- Logo
- Location in Barrow County and the state of Georgia
- Coordinates: 34°0′24″N 83°48′43″W﻿ / ﻿34.00667°N 83.81194°W
- Country: United States
- State: Georgia
- County: Barrow

Area
- • Total: 1.10 sq mi (2.84 km^{2})
- • Land: 1.08 sq mi (2.81 km^{2})
- • Water: 0.0077 sq mi (0.02 km^{2})
- Elevation: 1,079 ft (329 m)

Population (2020)
- • Total: 209
- • Density: 192.4/sq mi (74.27/km^{2})
- Time zone: UTC-5 (Eastern (EST))
- • Summer (DST): UTC-4 (EDT)
- FIPS code: 13-13184
- GNIS feature ID: 0354992
- Website: townofcarl.gov

= Carl, Georgia =

Carl is a town in Barrow County, Georgia, United States. The Town population is 209 per the 2020 Census.

==History==
The Georgia General Assembly incorporated the town in 1908 under the name "Lawson". The present name of "Carl" was named after the infant son of early settlers.

==Geography==
Carl is located in western Barrow County at (34.006635, -83.812016). It is bordered on its west side by the city of Auburn.

According to the United States Census Bureau, the town has a total area of 2.8 km2, all land.

==Demographics==

As of the census of 2000, there were 205 people, 90 households, and 59 families residing in the town. The population density was 257.6 PD/sqmi. There were 99 housing units at an average density of 124.4 /sqmi. The racial makeup of the town was 92.20% White, 2.93% African American, 4.39% from other races, and 0.49% from two or more races. Hispanic or Latino people of any race were 4.39% of the population.

There were 90 households, out of which 18.9% had children under the age of 18 living with them, 55.6% were married couples living together, 4.4% had a female householder with no husband present, and 34.4% were non-families. 30.0% of all households were made up of individuals, and 16.7% had someone living alone who was 65 years of age or older. The average household size was 2.28 and the average family size was 2.80.

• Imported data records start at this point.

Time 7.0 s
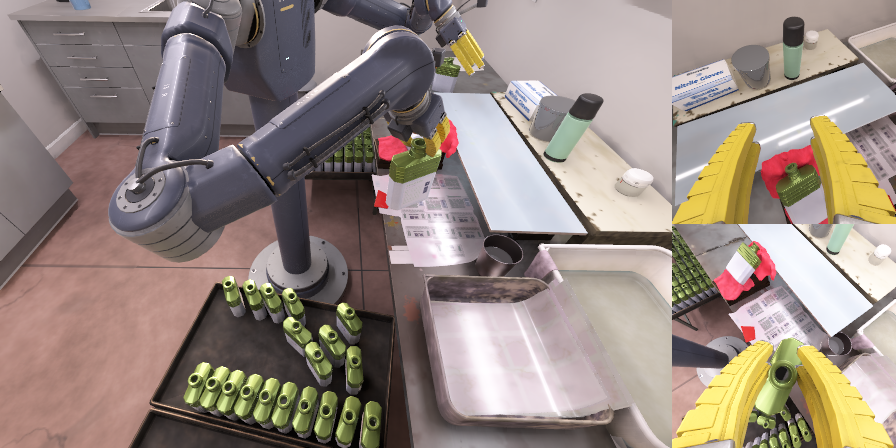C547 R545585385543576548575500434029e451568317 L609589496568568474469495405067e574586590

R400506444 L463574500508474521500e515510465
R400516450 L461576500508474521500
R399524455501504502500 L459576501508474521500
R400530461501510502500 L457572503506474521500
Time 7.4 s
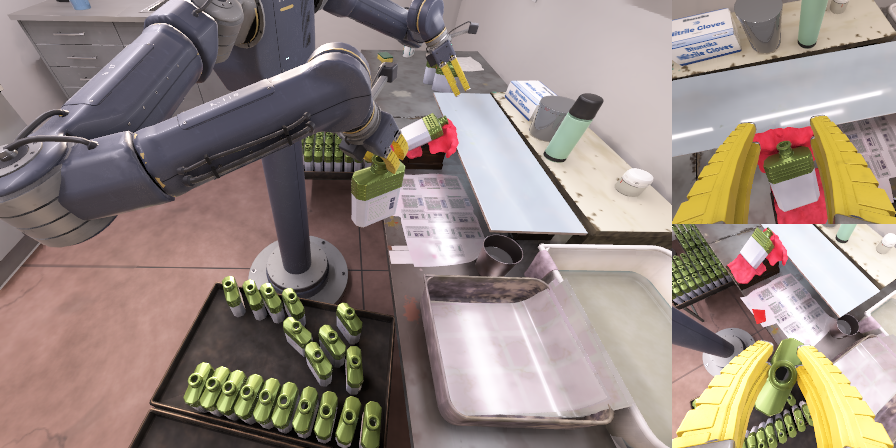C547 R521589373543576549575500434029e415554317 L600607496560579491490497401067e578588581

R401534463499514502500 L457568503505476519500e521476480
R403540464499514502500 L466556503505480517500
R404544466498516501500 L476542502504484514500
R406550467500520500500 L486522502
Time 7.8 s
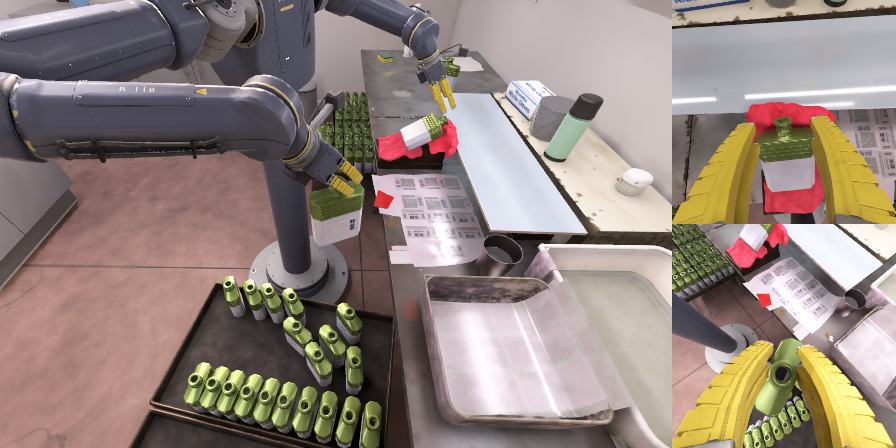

In the town, the population was spread out, with 16.6% under the age of 18, 6.3% from 18 to 24, 29.8% from 25 to 44, 26.3% from 45 to 64, and 21.0% who were 65 years of age or older. The median age was 43 years. For every 100 females, there were 122.8 males. For every 100 females age 18 and over, there were 116.5 males.

The median income for a household in the town was $45,417, and the median income for a family was $56,250. Males had a median income of $32,356 versus $23,500 for females. The per capita income for the town was $20,948. About 1.5% of families and 6.1% of the population were below the poverty line, including 8.0% of those under the age of eighteen and 10.9% of those 65 or over.

Historical population
| Census | Pop. | Note | %± |
| 1910 | 166 |  | — |
| 1920 | 125 |  | −24.7% |
| 1930 | 112 |  | −10.4% |
| 1940 | 135 |  | 20.5% |
| 1950 | 214 |  | 58.5% |
| 1960 | 204 |  | −4.7% |
| 1970 | 234 |  | 14.7% |
| 1980 | 239 |  | 2.1% |
| 1990 | 263 |  | 10.0% |
| 2000 | 205 |  | −22.1% |
| 2010 | 255 |  | 24.4% |
| 2020 | 209 |  | −18.0% |
U.S. Decennial Census

==Education==
The town is served by Barrow County Schools. Carl is divided between Auburn Elementary School and Kennedy Elementary School. Its zoned middle school and high school are Westside Middle School and Apalachee High School.